A manufacturer of electronic circuits has a stock of 200 resistors, 120 transistors and 150 capacitors and is required to produce two types of circuits A and B. Type A requires 20 resitors, 10 transistors and 10 capacitors. Type B requires 10 resistors, 20 transistors and 30 capacitors. If the profit on type A circuit is Rs 50 and that on type B circuit is Rs 60, formulate this problem as a LPP, so that the manufacturer can maximise his profit.

Answer 1

Let the manufacture produces x units of type A circuits and y units of type B circuits. Form the given information, we have following corresponding constraint table.

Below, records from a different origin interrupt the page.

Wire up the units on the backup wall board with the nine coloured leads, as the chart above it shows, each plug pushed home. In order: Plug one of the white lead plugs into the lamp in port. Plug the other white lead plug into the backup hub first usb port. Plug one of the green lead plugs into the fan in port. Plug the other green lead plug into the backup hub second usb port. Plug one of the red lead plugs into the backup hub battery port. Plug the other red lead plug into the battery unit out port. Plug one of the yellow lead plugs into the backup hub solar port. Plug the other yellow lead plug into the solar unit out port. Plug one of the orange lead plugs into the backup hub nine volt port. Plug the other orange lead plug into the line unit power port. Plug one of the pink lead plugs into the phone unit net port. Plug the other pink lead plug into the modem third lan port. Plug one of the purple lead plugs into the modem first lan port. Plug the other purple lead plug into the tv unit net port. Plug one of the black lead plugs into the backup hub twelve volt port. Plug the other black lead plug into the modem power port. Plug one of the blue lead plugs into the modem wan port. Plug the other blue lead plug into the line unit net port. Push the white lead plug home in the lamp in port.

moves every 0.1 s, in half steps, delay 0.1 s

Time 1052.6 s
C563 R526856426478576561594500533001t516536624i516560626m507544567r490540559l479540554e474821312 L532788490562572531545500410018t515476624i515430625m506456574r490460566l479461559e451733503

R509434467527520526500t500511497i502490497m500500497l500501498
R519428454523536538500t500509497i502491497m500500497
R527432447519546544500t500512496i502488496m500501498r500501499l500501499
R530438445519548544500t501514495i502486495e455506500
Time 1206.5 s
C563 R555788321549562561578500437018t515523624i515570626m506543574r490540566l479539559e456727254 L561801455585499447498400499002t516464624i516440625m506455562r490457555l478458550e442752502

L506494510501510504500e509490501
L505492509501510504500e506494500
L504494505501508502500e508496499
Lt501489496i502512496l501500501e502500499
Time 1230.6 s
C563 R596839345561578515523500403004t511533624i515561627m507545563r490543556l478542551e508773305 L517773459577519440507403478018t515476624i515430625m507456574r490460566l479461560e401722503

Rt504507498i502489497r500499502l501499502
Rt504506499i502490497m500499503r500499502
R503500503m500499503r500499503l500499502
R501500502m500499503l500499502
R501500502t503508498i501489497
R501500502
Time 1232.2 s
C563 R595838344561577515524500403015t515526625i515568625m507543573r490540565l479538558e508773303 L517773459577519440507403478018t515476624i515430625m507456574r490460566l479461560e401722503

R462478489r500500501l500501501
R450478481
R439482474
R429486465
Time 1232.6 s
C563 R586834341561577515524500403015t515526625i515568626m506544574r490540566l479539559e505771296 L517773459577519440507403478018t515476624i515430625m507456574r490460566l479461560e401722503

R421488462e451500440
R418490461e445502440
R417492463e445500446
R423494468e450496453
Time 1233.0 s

$\begin{array}{cccc}& \text{Type A (x)}& \text{Type B (y)}& \text{Maximum stock}\\ Resistors& 20& 10& 200\\ Transistors& 10& 20& 120\\ Capacitors& 10& 30& 150\\ Profit& Rs50& Rs60& \end{array}$
Thus, we see that total profit Z =50x +60y (in Rs).
Now, we have following mathematical model for the given problem.
Maximise Z =50x +60 y....(i)
Subject to the constraints.
$20x+10y\le 200$ [resistors constraint]
$\Rightarrow 2x+y\le 20.........\left(ii\right)$
and $10x+20y\le 120$ [transistor constraint]
$\Rightarrow x+2y\le 12........\left(iii\right)$
and $10x+30y\le 150$ [capacitor constraint]
$\Rightarrow x+3y\le 15.......\left(iv\right)$
and $x\ge 0,y\ge 0$ [non-negative constraint]....(v)
SO, maximum Z =50x +60y, subject to $2x+y\le 20,x+2y\le 12,x+3y\le 15,x\ge 0,y\ge 0$